誰かと一緒に楽しく美味しいものを食べる。このあまりにも単純な幸福の公式は、定期的に思い出しておきたいものです。
3. 時間は文化的概念である
日本人は勤勉ですが、その性格には、リラックスすることの重要性を忘れがちになるという欠点も存在します。勤勉すぎて、働きずめになり、時間に追われる生活を送る人も多くいます。それゆえ、「時間がない」という言葉がいたるところで発せられます。忙しく慌ただしい生き方が成功者の証とされることもあります。
ポルトガルは、日本よりも「今」を重視する文化です。ポルトガルの人々は時間を流動的なものと考え、締切よりも人間関係を重視します。
急いでいる自分に気づいたら、立ち止まって、「この行動にはちゃんとした理由があるのだろうか、それともただ理由もなく、せかせかしているのだろうか」と問いかけます。たいていの場合、答えは後者です。
深呼吸をし、次の瞬間に移る前に、焦らず生きようと自分に言い聞かせます。大切なのは「今、ここ」であるということ、それは常に心に留めておくようにしたです。
ハイペースで、しゃかりきになって、「すべてをやり遂げる」ことが人生ではありません。時には、休息と誰かとつながる時間を作るために、予定をキャンセルしたり、ノーと断ることが必要です。相手と一緒にいて、時計もなく、次の出来事への期待もなく、耳を傾けること。それこそが、目の前の人に対する最大の敬意であり、究極の褒め言葉です。
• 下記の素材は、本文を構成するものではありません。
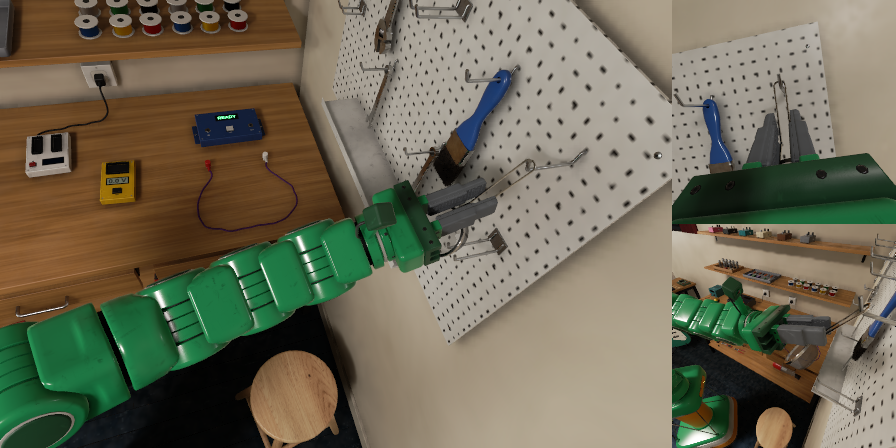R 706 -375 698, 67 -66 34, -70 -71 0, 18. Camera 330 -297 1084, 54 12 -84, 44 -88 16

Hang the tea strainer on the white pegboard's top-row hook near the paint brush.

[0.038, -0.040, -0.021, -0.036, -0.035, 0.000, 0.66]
ポルトガル文化に浸り1年、スローライフの価値をようやく理解することができました。慌ただしい生活は、大切な時間が欠けている生活なのだと。
いつか人生を振り返ったとき、「私は急いでいたいので、出会ってきた物事の表面をなぞった終わっただけの人生だった」と言うようなことにはなりたくないのです。その代わり、何が一番大切なのか、そして、誰が一番大切なのかを考えて、深く生きてきたと、間違いなく言えるようになりたいのです。